Responsabilidades compartidas

MARIELA SAGEL

marielasagel@gmail.com

La Estrella de Panamá,  18 de noviembre de 2012

Tengo pendiente este tema desde hace más de tres años, concretamente desde que en marzo de 2008 se celebró el Congreso del PRD. Allí le aconsejé —sin que me lo pidiera y por supuesto, sin que me hiciera caso— al entonces aspirante a la Presidencia de ese colectivo, Dr. Ernesto Pérez Balladares, que declinara a favor a la Ing. Balbina Herrera, para no polarizar las fuerzas, y que ante eso, ella seguramente se postularía para la Alcaldía.
Tan pronto se conocieron los resultados, Juan Carlos Navarro sacó su propaganda como aspirante a candidato a presidente y en las elecciones primarias, celebradas en septiembre de ese año, perdió ante la que hoy hubiera sido alcaldesa y nos hubiera ahorrado tres años de desmadres en la comuna capitalina.

El panameño está acostumbrado a votar en contra, y por ende, le tocaba el turno, como si fuera un juego, ganar la presidencia al Partido Panameñista, cuyo candidato era Juan Carlos Varela. La codicia y manipuleo que prevaleció en cada uno de los protagonistas de esta mala obra que hoy vemos con espanto miraban su propio acomodo, y es así como después de decirle burro a Varela, Ricardo Martinelli se alía con él al abrigo de la Embajada gringa, el mismo sitio donde hace una semana se paseaba y los invitados salíamos huyendo. Si se hubiera seguido el juego tradicional, Varela hoy sería el presidente, Balbina la alcaldesa y Navarro el seguro futuro presidente.

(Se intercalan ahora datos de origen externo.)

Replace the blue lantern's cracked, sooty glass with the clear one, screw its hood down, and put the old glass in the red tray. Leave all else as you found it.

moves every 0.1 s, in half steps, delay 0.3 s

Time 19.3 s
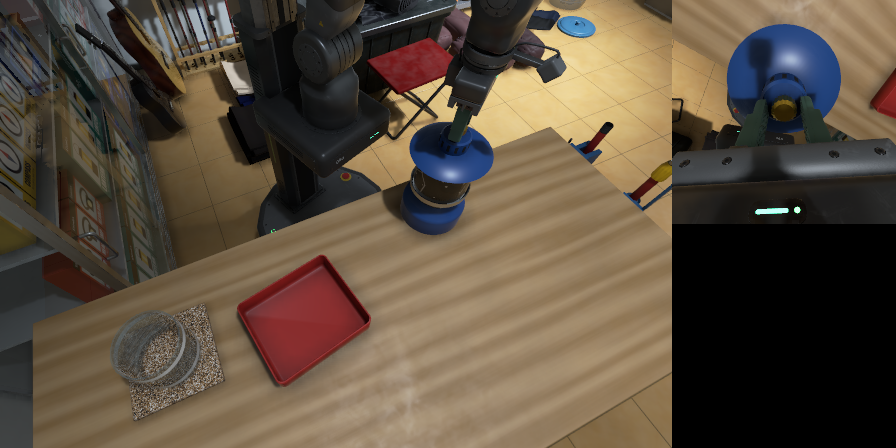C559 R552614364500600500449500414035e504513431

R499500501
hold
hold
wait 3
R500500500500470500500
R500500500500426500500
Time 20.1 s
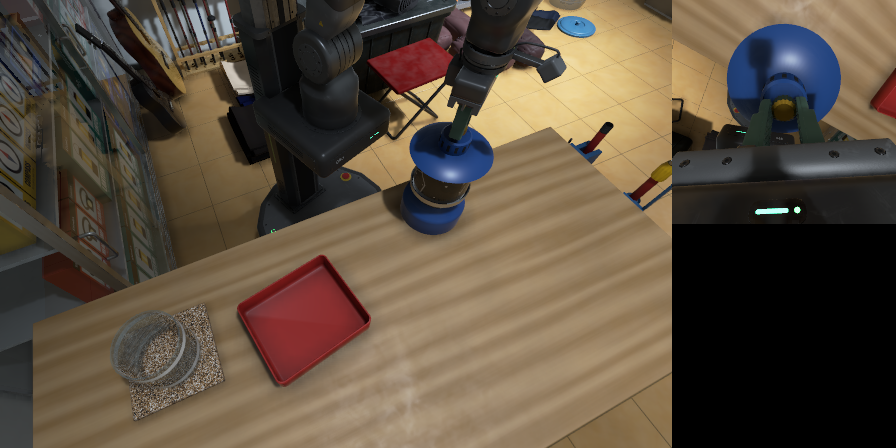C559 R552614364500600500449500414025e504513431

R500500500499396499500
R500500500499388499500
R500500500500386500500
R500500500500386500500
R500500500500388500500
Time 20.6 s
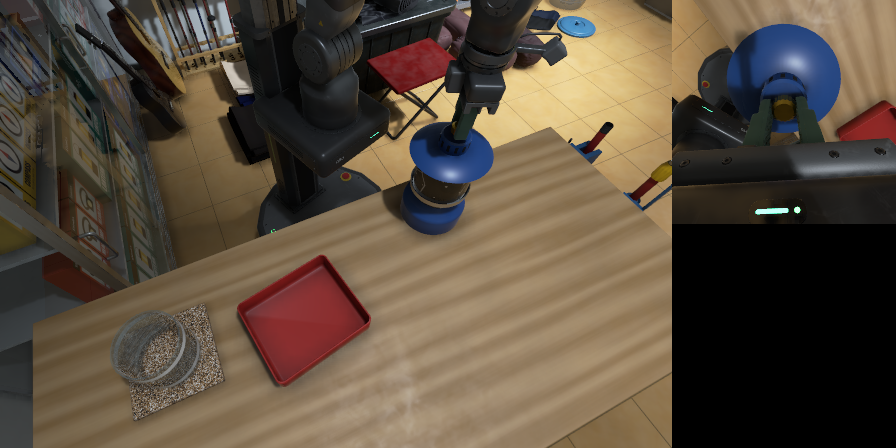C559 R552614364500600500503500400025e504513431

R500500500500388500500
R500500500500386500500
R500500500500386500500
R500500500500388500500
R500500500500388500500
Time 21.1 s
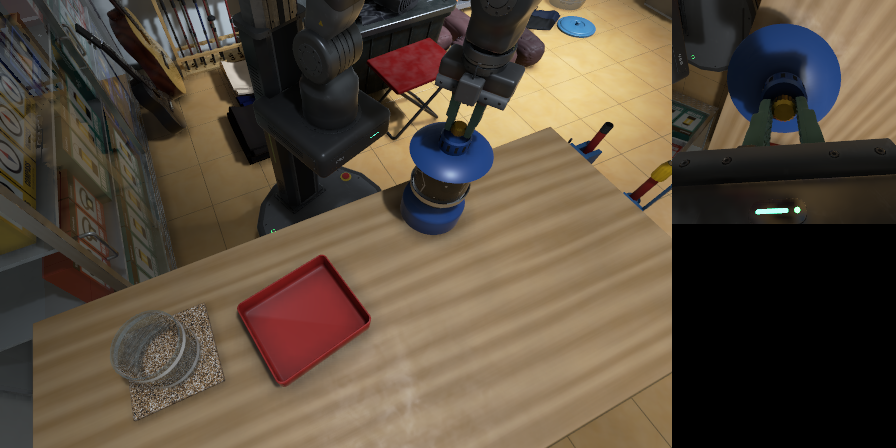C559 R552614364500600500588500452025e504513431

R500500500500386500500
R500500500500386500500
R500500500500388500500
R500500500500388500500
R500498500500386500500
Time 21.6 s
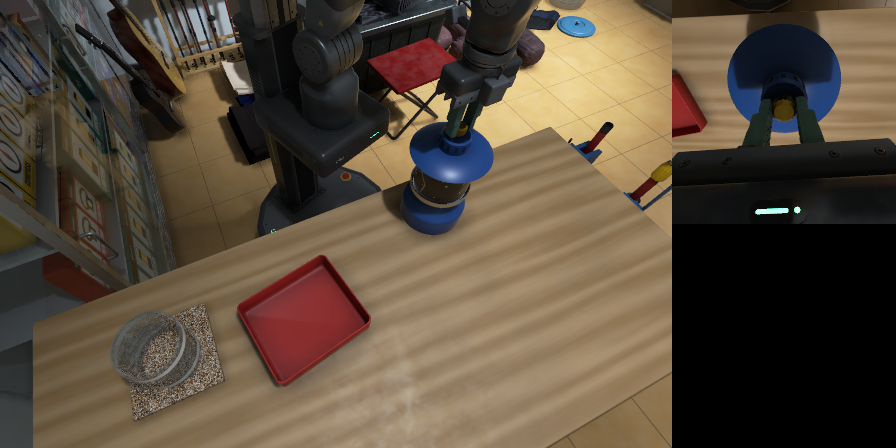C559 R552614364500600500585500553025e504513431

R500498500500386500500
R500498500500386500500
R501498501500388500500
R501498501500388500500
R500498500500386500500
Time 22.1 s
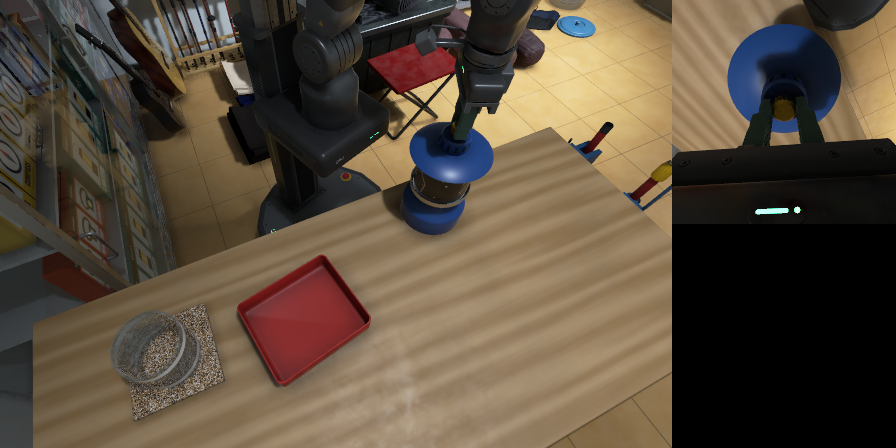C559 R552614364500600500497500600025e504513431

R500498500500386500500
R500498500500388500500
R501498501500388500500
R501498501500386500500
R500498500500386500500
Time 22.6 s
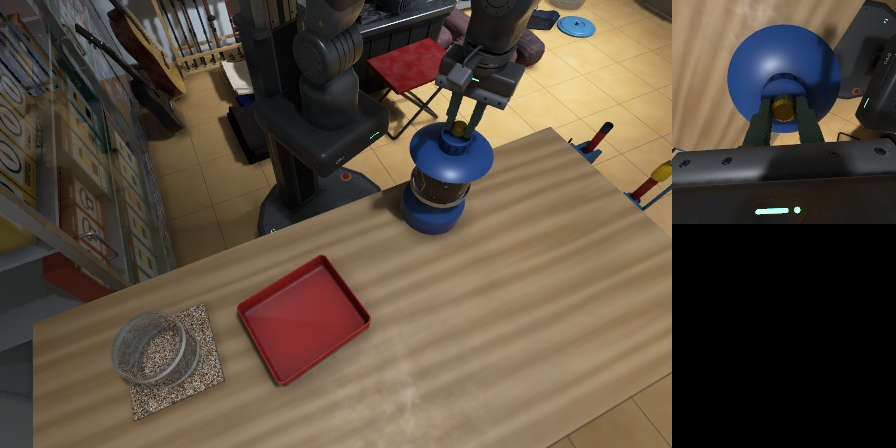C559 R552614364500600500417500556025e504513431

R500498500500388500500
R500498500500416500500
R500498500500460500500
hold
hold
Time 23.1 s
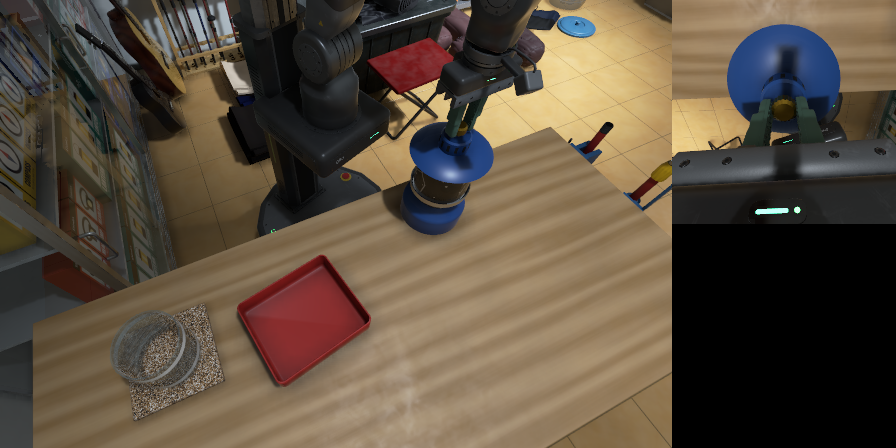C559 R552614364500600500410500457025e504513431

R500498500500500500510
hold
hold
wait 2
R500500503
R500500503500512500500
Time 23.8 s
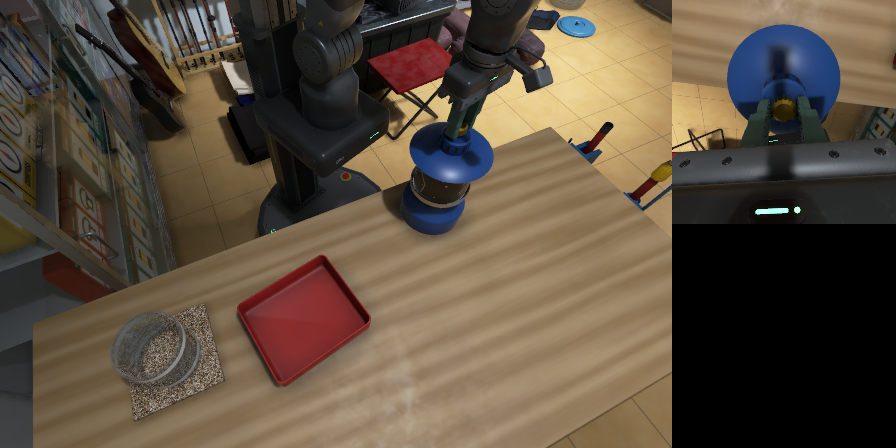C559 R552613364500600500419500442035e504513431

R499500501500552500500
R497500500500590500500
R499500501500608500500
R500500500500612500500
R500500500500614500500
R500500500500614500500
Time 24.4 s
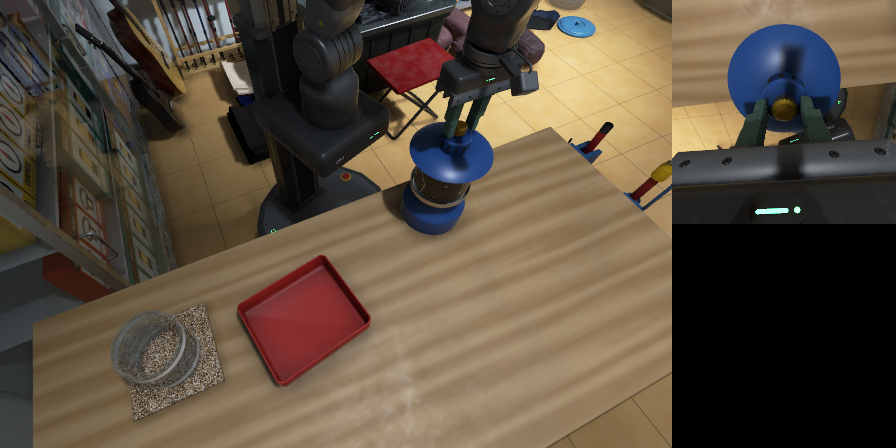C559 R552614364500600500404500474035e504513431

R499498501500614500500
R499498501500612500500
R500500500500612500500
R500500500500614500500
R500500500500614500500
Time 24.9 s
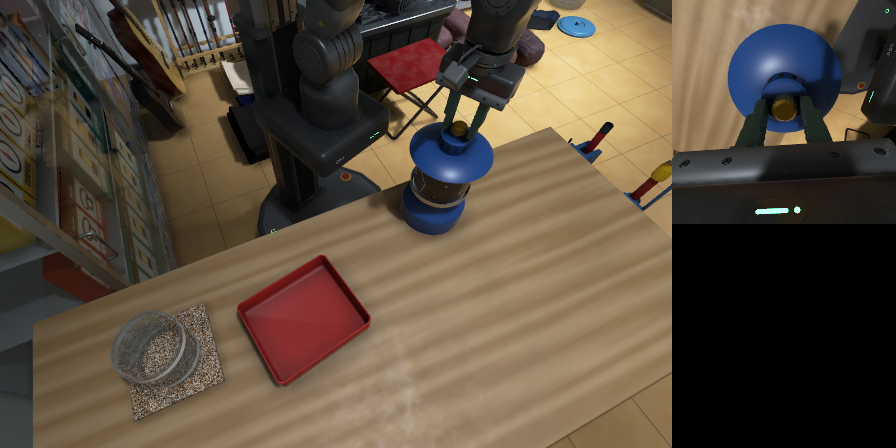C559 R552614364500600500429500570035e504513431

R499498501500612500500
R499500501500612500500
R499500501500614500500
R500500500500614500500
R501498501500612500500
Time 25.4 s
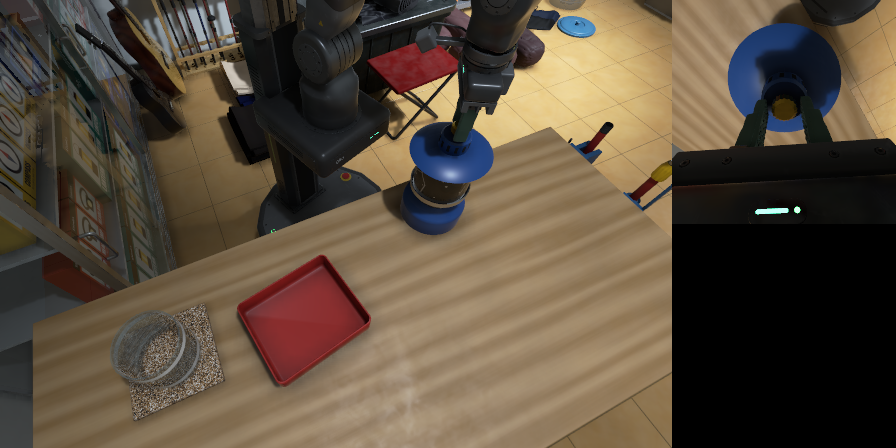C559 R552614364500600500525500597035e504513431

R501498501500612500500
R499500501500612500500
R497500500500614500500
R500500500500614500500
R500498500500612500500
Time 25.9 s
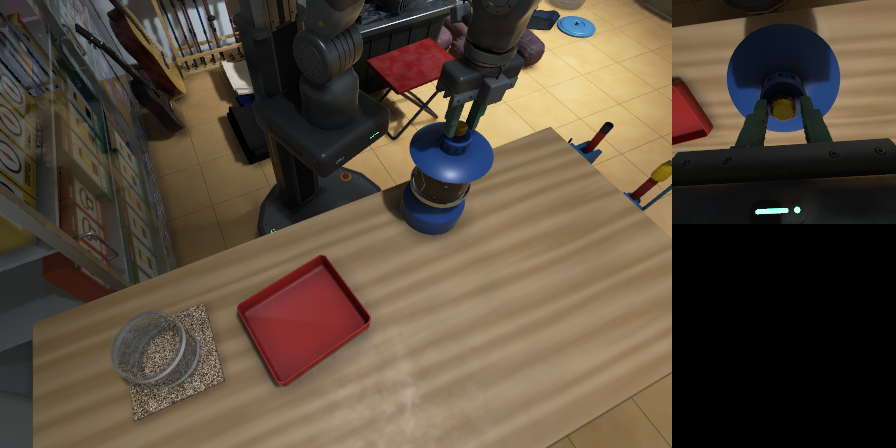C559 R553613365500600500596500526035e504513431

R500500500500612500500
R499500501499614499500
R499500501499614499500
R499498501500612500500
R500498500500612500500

Pero como se alteró el juego (y se manipuló), se celebraron unas bodas cuya luna de miel terminó en hiel, cuando los arnulfistas, que se rompían el pecho defendiendo a Bosco y los desmanes de los locos, nombraban a los menos capacitados en puestos diplomáticos y respaldaban todo lo que presentara el Legislativo, —por acomodarse al poder—, y después, como quien desecha lo usado o lo que no necesita, los echaron.

Ahora todo es malo y nadie rescata las fotos en las que salían en las vallas publicitarias, abrazados. No tienen derecho para que hoy estén en la posición que están, todo el día despotricando contra el gobierno cuando ellos fueron arte y parte de este desastre y encima, fueron cómplices de muchos delitos.

Por el PRD las cosas tampoco han estado bien, por el contrario, es una vergüenza que se haya llegado a los extremos que se llegó, tanto en la campaña del 2009 como en la pelea por el CEN y ahora, que un grupo desplazó al otro, siguen con esa sacadera de trapos sucios. En verdad que nuestra clase política da pena, y me incluyo, porque mal que bien, formo parte de un colectivo, pero no soy ciega ni irresponsable para dejar de criticar lo que veo mal en todo este manejo.

Bien decía el Padre Jorge Sarsanedas en su reciente artículo en este diario, ‘Masoquistas o tontos’: ‘¿Cómo es posible que tantos hayan votado por él y nadie se diera cuenta del tsunami que se nos venía encima? ¿Nadie sospechó del desastre que habría?’. Para el que me quiso escuchar y también el que no, yo sí sabía lo que sería este lustro, pero no me imaginaba que llegaría a tanto descaro y lo peor, que nosotros lo aguantáramos. El mejor manejo que ha tenido el presidente ha sido el de los que saben cuándo sacarlo de escena para que no la siga embarrando.

De todo lo que ha ocurrido y lo que está por ocurrir, que no se vislumbra nada bueno, somos responsables todos: los unos por inclinar la balanza, los otros por votar en contra, los más por hacerse los locos y los que no tuvimos otro remedio que votar por la que se consideraba una mala opción, por dejar de señalar los desaciertos y permitir que se sigan repitiendo mentiras.